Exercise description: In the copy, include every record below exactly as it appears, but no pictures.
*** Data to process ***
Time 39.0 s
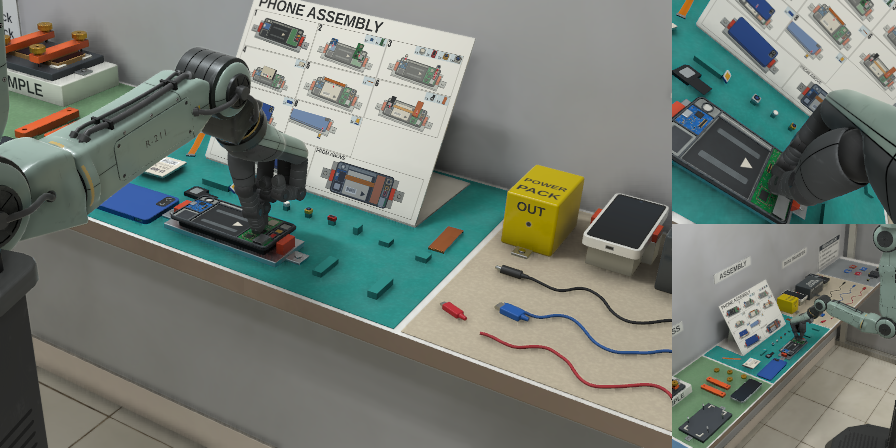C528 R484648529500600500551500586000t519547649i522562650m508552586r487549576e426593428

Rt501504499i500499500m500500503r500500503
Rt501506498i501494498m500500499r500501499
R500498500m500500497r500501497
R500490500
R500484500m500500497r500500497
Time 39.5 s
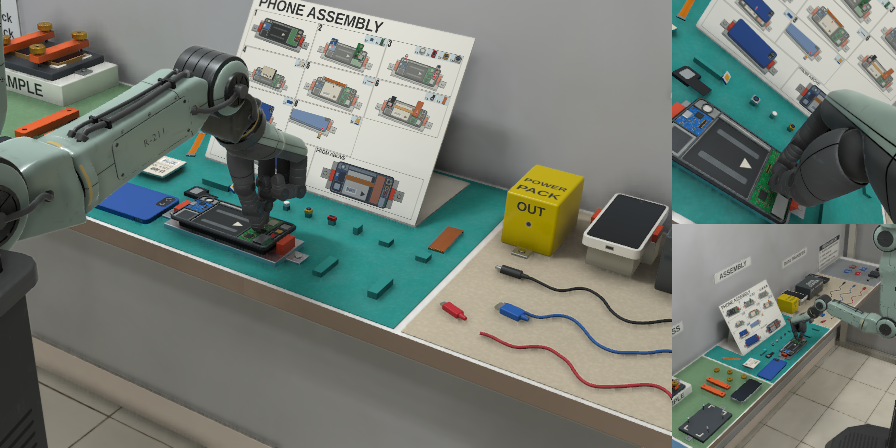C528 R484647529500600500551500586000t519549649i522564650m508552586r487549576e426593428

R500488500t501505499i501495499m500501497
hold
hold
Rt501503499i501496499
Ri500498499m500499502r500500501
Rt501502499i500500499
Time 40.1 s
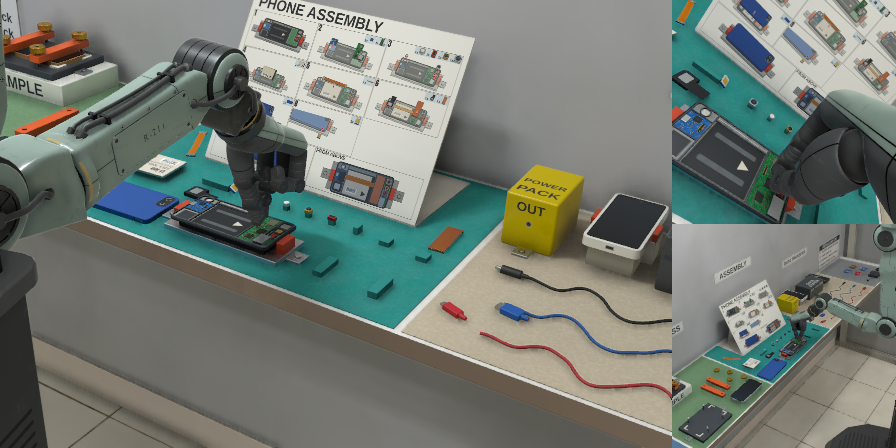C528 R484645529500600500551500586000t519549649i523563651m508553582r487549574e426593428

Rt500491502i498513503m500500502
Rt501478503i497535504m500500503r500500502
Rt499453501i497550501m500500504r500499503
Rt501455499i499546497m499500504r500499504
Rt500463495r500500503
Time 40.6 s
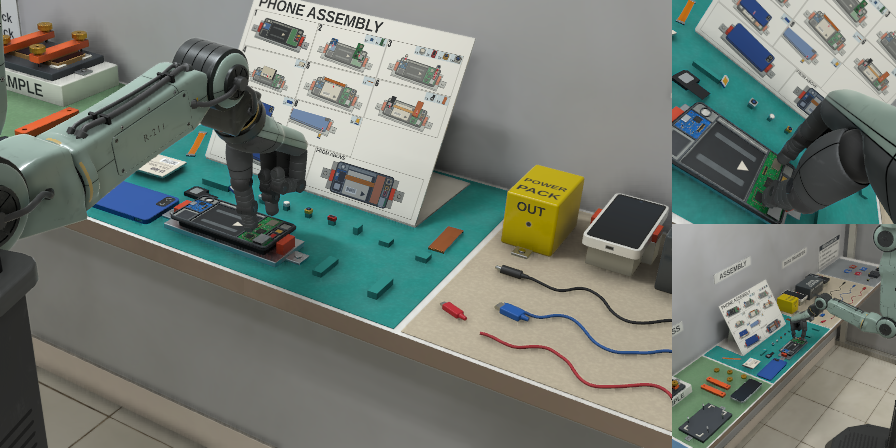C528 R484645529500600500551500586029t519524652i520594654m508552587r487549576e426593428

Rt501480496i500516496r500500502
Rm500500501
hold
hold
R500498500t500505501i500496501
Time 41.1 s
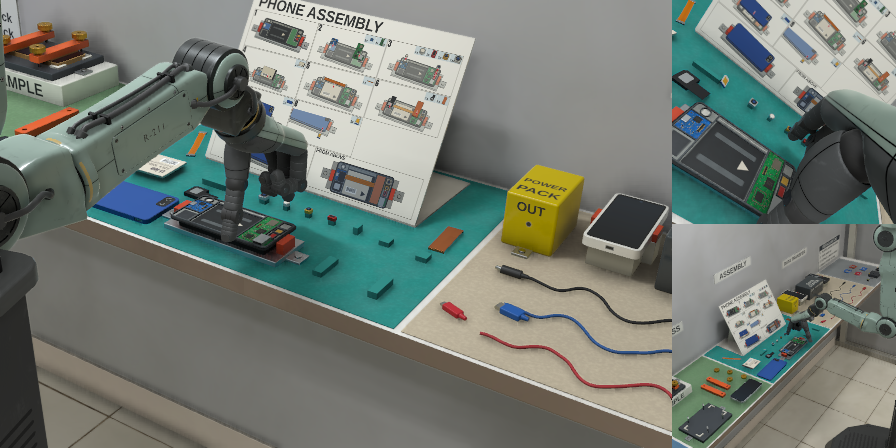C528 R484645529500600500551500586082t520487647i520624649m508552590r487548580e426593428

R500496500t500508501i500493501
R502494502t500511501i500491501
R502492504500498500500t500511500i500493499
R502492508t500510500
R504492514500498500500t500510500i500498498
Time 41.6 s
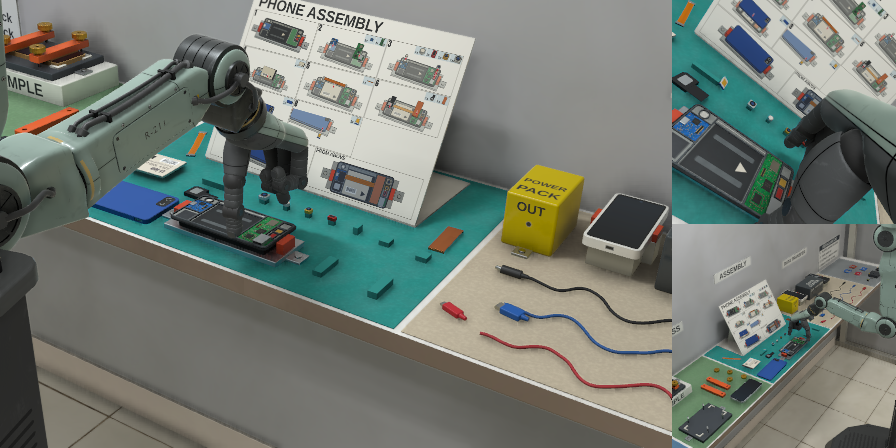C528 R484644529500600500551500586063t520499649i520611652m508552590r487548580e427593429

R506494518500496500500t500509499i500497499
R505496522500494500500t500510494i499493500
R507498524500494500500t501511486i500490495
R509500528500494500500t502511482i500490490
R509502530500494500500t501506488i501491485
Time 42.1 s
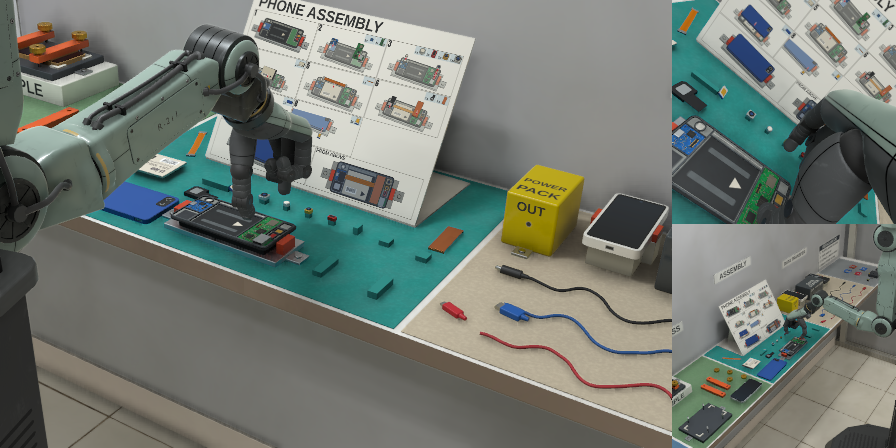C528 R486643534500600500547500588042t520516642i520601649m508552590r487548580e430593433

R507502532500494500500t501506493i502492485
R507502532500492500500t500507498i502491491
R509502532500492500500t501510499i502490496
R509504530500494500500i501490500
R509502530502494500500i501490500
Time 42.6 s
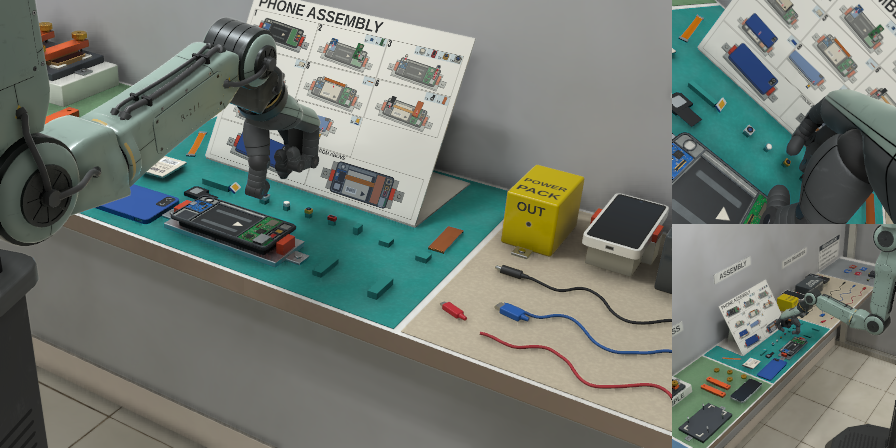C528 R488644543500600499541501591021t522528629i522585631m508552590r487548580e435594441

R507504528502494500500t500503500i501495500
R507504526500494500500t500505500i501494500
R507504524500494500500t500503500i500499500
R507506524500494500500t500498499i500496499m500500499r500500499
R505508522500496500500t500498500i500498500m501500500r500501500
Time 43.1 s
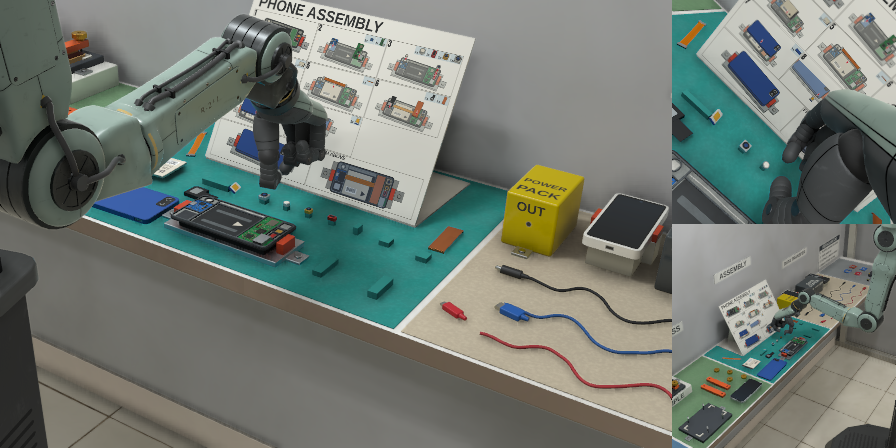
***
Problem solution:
Time 39.0 s
C528 R484648529500600500551500586000t519547649i522562650m508552586r487549576e426593428

Rt501504499i500499500m500500503r500500503
Rt501506498i501494498m500500499r500501499
R500498500m500500497r500501497
R500490500
R500484500m500500497r500500497
Time 39.5 s
C528 R484647529500600500551500586000t519549649i522564650m508552586r487549576e426593428

R500488500t501505499i501495499m500501497
hold
hold
Rt501503499i501496499
Ri500498499m500499502r500500501
Rt501502499i500500499
Time 40.1 s
C528 R484645529500600500551500586000t519549649i523563651m508553582r487549574e426593428

Rt500491502i498513503m500500502
Rt501478503i497535504m500500503r500500502
Rt499453501i497550501m500500504r500499503
Rt501455499i499546497m499500504r500499504
Rt500463495r500500503
Time 40.6 s
C528 R484645529500600500551500586029t519524652i520594654m508552587r487549576e426593428

Rt501480496i500516496r500500502
Rm500500501
hold
hold
R500498500t500505501i500496501
Time 41.1 s
C528 R484645529500600500551500586082t520487647i520624649m508552590r487548580e426593428

R500496500t500508501i500493501
R502494502t500511501i500491501
R502492504500498500500t500511500i500493499
R502492508t500510500
R504492514500498500500t500510500i500498498
Time 41.6 s
C528 R484644529500600500551500586063t520499649i520611652m508552590r487548580e427593429

R506494518500496500500t500509499i500497499
R505496522500494500500t500510494i499493500
R507498524500494500500t501511486i500490495
R509500528500494500500t502511482i500490490
R509502530500494500500t501506488i501491485
Time 42.1 s
C528 R486643534500600500547500588042t520516642i520601649m508552590r487548580e430593433

R507502532500494500500t501506493i502492485
R507502532500492500500t500507498i502491491
R509502532500492500500t501510499i502490496
R509504530500494500500i501490500
R509502530502494500500i501490500
Time 42.6 s
C528 R488644543500600499541501591021t522528629i522585631m508552590r487548580e435594441

R507504528502494500500t500503500i501495500
R507504526500494500500t500505500i501494500
R507504524500494500500t500503500i500499500
R507506524500494500500t500498499i500496499m500500499r500500499
R505508522500496500500t500498500i500498500m501500500r500501500
Time 43.1 s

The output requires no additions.